先运行CrawlWangYiYunSinger，不然数据库没有歌手的表！！！！！！！！！！！！！

大概几万个，很快下载完

utils.make_agent()返回的是{"Agent":"..."}

database数据库的包,复制即用：Python操作Mysql数据库-CSDN博客

声明：内容只用于学习交流，不可用于任何商业用途！

一、日志

方便查看爬取情况

class Logger:
    def __init__(self, path):
        self.path = path
        self.log_path = path + "/logs.txt"
        self.create()

    def create_parent(self):
        if not os.path.exists(self.path):
            os.makedirs(self.path)

    def create(self):
        self.create_parent()
        if not os.path.exists(self.log_path):
            with open(self.log_path, "w", encoding='utf-8') as f:
                pass

    def clear(self):
        with open(self.log_path, "w", encoding='utf-8') as f:
            pass

    def delete(self):
        os.remove(self.log_path)

    def info(self, content):
        with open(self.log_path, "a", encoding="utf-8") as f:
            t = time.strftime("[%Y-%m-%d %H:%M:%S]")
            s = f"{t}\t{content}"
            f.write(f"{s}\n")
            print(s)

二、爬取歌手到数据库

class CrawlWangYiYunSinger(threading.Thread):
    def __init__(self):
        super().__init__(target=self.run)
        self.cookie = '_iuqxldmzr_=32; _ntes_nnid=0e6e1606eb78758c48c3fc823c6c57dd,1527314455632; ' \
                      '_ntes_nuid=0e6e1606eb78758c48c3fc823c6c57dd; __utmc=94650624; __utmz=94650624.1527314456.1.1.' \
                      'utmcsr=(direct)|utmccn=(direct)|utmcmd=(none); WM_TID=blBrSVohtue8%2B6VgDkxOkJ2G0VyAgyOY;' \
                      ' JSESSIONID-WYYY=Du06y%5Csx0ddxxx8n6G6Dwk97Dhy2vuMzYDhQY8D%2BmW3vlbshKsMRxS%2BJYEnvCCh%5CKY' \
                      'x2hJ5xhmAy8W%5CT%2BKqwjWnTDaOzhlQj19AuJwMttOIh5T%5C05uByqO%2FWM%2F1ZS9sqjslE2AC8YD7h7Tt0Shufi' \
                      '2d077U9tlBepCx048eEImRkXDkr%3A1527321477141; __utma=94650624.1687343966.1527314456.1527314456' \
                      '.1527319890.2; __utmb=94650624.3.10.1527319890'
        self.agent = make_user_agent()['User-Agent']
        self.headers = {
            'Accept': 'text/html,application/xhtml+xml,application/xml;q=0.9,image/webp,image/apng,*/*;q=0.8',
            'Accept-Encoding': 'gzip, deflate',
            'Accept-Language': 'zh-CN,zh;q=0.9',
            'Connection': 'keep-alive',
            'Cookie': self.cookie,
            'Host': 'music.163.com',
            'Referer': 'http://music.163.com/',
            'Upgrade-Insecure-Requests': '1',
            'User-Agent': self.agent}

        self.DB = MyDataBase()
        self.artists_sheet = "artists"

    def create_artists_table(self):
        self.DB.connect()
        kwargs = {
            "id": "int primary key auto_increment",
            "artist_id": "varchar(128)",
            "artist": "varchar(128)",
        }
        self.DB.create_table(self.artists_sheet, kwargs)

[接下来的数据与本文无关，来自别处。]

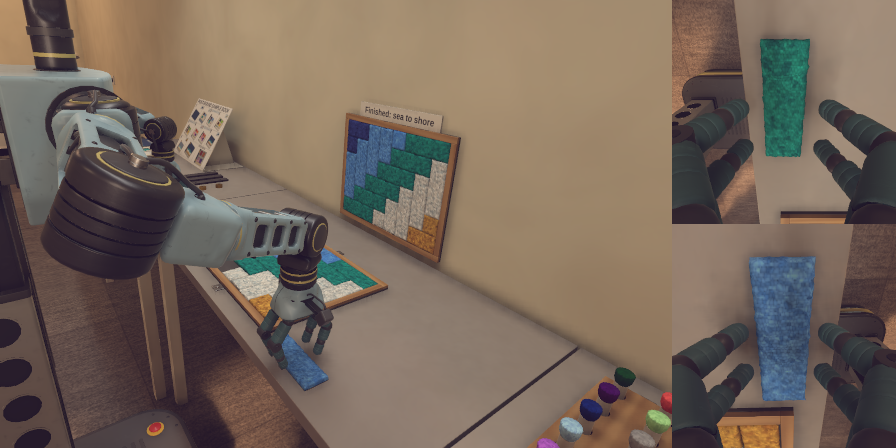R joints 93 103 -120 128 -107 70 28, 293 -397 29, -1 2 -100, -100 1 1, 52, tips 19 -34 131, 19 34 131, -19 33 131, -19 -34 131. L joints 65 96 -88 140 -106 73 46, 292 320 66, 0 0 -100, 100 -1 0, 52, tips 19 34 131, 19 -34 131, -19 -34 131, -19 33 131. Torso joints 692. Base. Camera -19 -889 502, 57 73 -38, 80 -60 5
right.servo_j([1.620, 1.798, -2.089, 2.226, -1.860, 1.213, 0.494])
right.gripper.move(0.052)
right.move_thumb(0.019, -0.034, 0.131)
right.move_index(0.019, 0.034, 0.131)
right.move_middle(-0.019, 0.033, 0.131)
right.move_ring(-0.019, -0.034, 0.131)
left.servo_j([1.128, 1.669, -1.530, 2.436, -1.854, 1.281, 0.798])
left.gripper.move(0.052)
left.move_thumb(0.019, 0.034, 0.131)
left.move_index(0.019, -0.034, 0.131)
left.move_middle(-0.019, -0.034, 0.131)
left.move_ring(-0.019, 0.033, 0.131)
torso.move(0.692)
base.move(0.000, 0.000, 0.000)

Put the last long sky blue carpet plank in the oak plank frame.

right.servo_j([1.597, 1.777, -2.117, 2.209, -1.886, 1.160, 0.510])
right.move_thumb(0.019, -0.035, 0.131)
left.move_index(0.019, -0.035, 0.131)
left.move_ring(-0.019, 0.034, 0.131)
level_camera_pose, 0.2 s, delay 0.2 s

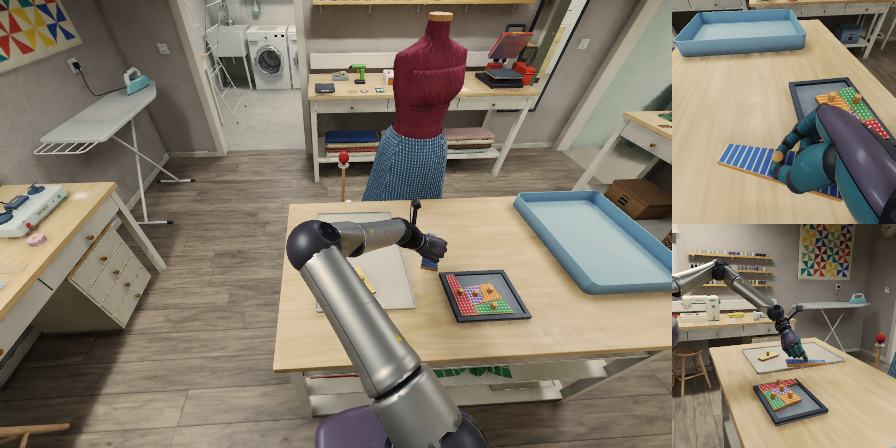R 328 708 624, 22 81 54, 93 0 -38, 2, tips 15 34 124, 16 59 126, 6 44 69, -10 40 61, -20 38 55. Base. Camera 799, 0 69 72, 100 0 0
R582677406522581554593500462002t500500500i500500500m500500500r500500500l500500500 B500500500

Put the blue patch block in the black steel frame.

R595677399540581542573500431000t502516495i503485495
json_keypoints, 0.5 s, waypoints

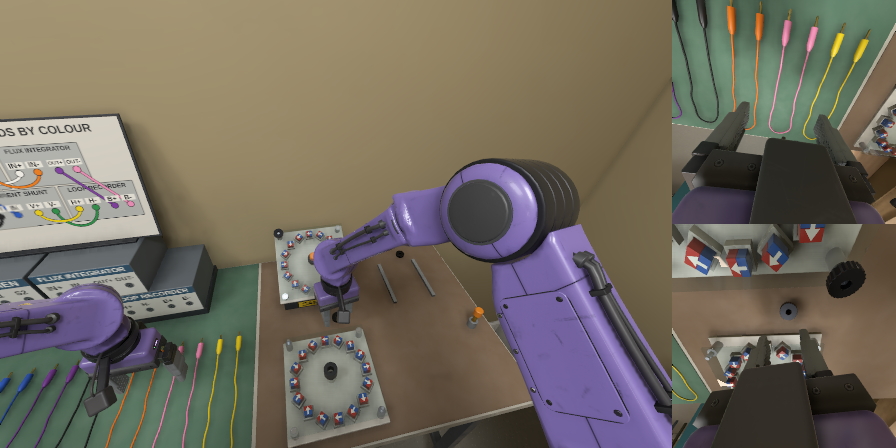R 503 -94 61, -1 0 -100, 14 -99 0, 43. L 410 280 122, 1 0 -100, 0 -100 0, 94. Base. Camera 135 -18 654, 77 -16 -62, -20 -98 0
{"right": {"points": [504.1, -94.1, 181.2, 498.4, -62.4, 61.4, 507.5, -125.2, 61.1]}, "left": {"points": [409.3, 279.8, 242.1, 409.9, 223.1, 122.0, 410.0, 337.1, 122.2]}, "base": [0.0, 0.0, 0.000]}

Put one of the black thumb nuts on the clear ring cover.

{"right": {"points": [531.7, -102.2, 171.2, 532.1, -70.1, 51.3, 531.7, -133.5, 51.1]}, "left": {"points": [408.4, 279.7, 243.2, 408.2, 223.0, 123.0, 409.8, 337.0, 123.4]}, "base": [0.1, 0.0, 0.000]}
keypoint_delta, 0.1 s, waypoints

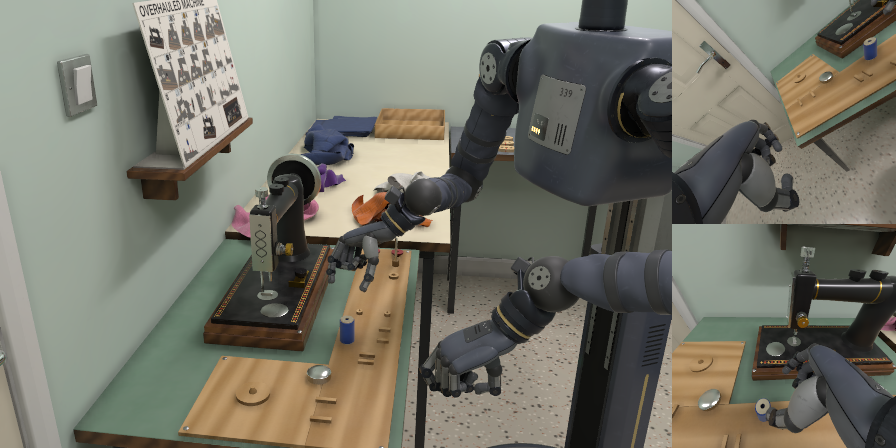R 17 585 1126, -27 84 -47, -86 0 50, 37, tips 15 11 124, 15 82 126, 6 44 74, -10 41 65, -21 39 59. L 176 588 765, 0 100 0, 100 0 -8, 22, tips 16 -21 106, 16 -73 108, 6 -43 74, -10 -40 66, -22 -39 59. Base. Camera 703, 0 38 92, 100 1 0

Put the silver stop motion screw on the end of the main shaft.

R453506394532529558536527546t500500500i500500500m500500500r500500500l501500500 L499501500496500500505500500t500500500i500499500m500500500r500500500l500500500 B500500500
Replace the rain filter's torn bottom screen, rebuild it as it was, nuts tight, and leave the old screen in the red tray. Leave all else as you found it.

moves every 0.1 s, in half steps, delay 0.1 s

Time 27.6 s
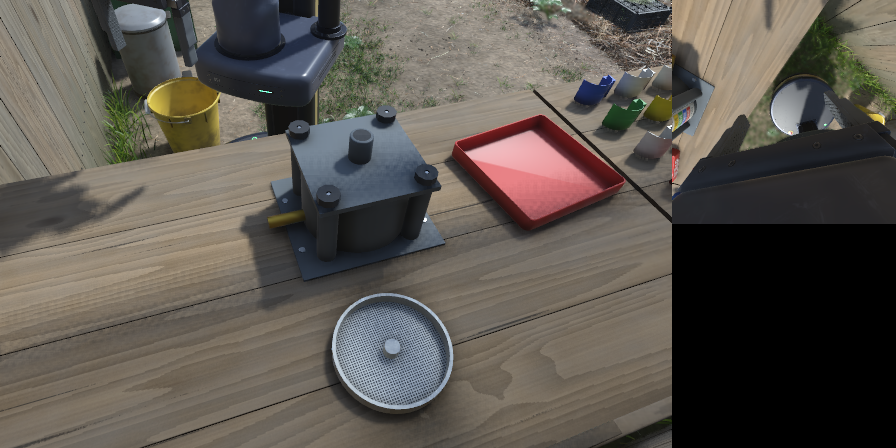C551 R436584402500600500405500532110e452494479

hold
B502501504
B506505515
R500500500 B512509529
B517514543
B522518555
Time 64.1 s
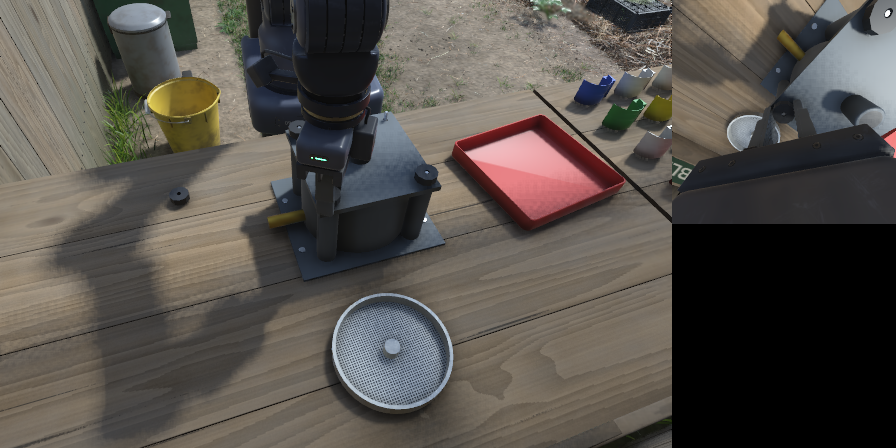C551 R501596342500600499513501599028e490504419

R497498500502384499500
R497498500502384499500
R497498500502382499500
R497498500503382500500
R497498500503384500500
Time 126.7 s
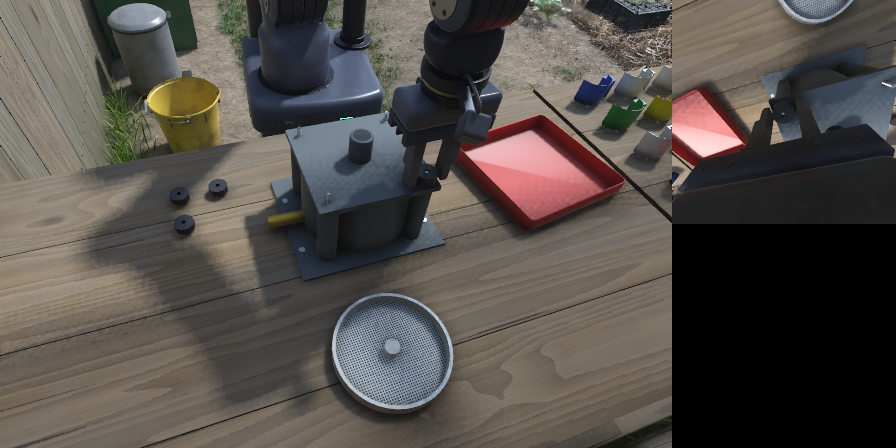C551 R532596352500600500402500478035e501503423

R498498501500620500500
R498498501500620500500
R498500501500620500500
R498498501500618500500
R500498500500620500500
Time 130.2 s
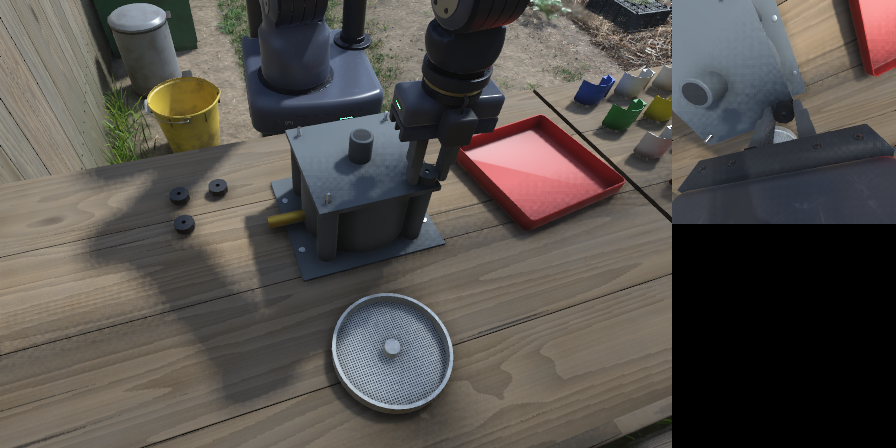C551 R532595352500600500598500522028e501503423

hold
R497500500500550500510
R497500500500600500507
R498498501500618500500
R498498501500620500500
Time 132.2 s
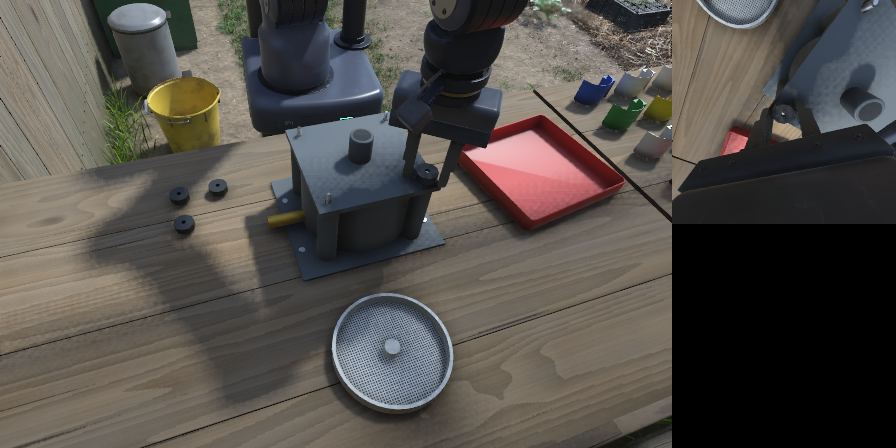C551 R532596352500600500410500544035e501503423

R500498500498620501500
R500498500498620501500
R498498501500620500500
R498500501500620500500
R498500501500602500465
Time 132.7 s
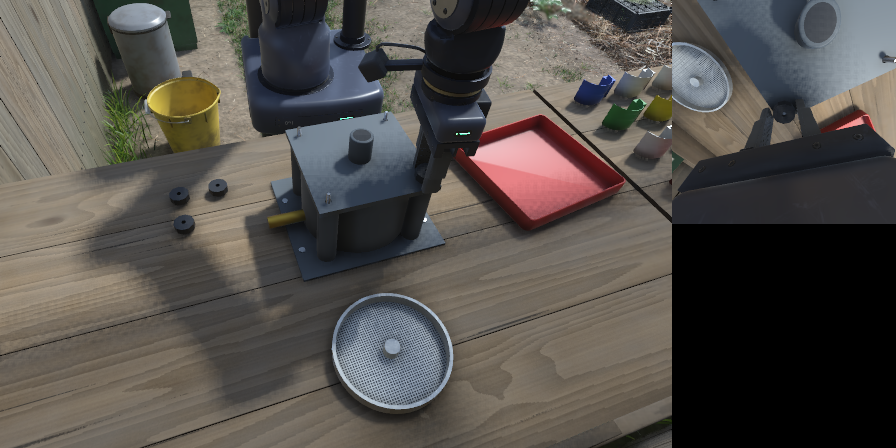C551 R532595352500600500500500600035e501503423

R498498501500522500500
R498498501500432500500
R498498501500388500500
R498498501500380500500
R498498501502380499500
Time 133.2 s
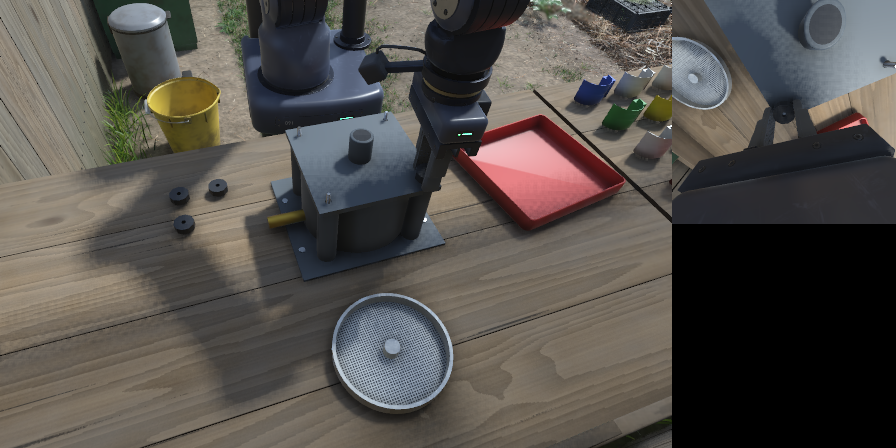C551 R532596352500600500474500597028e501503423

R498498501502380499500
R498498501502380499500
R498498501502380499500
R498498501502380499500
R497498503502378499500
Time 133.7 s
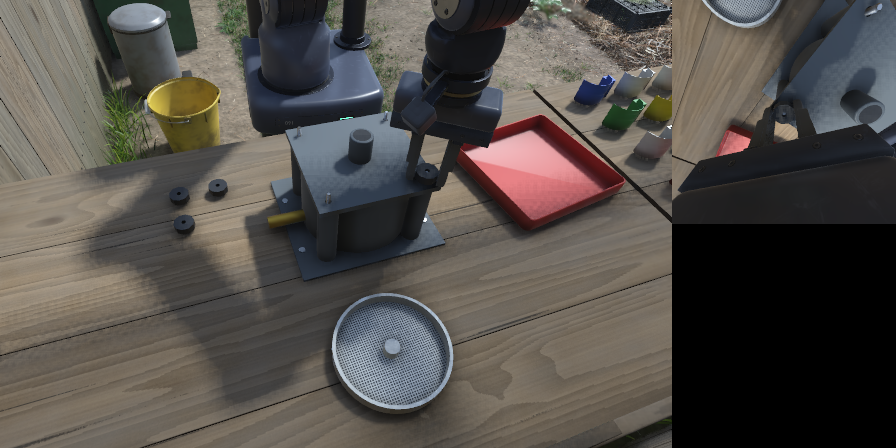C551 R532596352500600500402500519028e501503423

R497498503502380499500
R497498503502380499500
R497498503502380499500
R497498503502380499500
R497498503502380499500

    def get_artist(self, url):
        r = requests.get(url, headers=self.headers)
        soup = BeautifulSoup(r.text, 'html.parser')
        for artist in soup.find_all('a', attrs={'class': 'nm nm-icn f-thide s-fc0'}):
            artist_name = artist.string
            artist_id = artist['href'].replace('/artist?id=', '').strip()
            data = [artist_id, artist_name]
            self.DB.insert_data(self.artists_sheet, field=("artist_id", "artist"), data=data)

    def get_artist_url(self):
        ids = [1001, 1002, 1003, 2001, 2002, 2003, 6001, 6002, 6003, 7001, 7002, 7003, 4001, 4002, 4003]  # id的值
        initials = [-1, 0, 65, 66, 67, 68, 69, 70,
                    71, 72, 73, 74, 75, 76, 77, 78, 79, 80,
                    81, 82, 83, 84, 85, 86, 87, 88, 89, 90]  # initial的值
        for _id in ids:
            for initial in initials:
                url = 'http://music.163.com/discover/artist/cat?id=' + str(_id) + '&initial=' + str(initial)
                try:
                    self.get_artist(url)
                except Exception as err:
                    print("获取错误：", err)

    def run(self):
        self.create_artists_table()
        try:
            self.get_artist_url()
        except Exception as err:
            print(err)

三、爬取单个歌手的音乐的子线程

class CrawlWangYiYunSingerMusic(threading.Thread):
    def __init__(self, artist_id, artist, database, num=None, save_path="F:/wyy/"):
        super().__init__(target=self.run)
        self.artist_id = artist_id
        self.artist = artist
        self.headers = {
            'Referer': 'http://music.163.com',
            'Host': 'music.163.com',
            'Accept': 'text/html,application/xhtml+xml,application/xml;q=0.9,image/webp,image/apng,*/*;q=0.8',
            'User-Agent': make_user_agent()["User-Agent"]
        }
        self.url = f'https://music.163.com/song?id='
        self.download_url = f'https://link.hhtjim.com/163/'
        self.artist_url = f'https://music.163.com/artist?id={self.artist_id}'

        self.save_path = save_path
        self.unknown_singer_songs_path = self.save_path + "/未知/"
        self.Logger = Logger(self.save_path)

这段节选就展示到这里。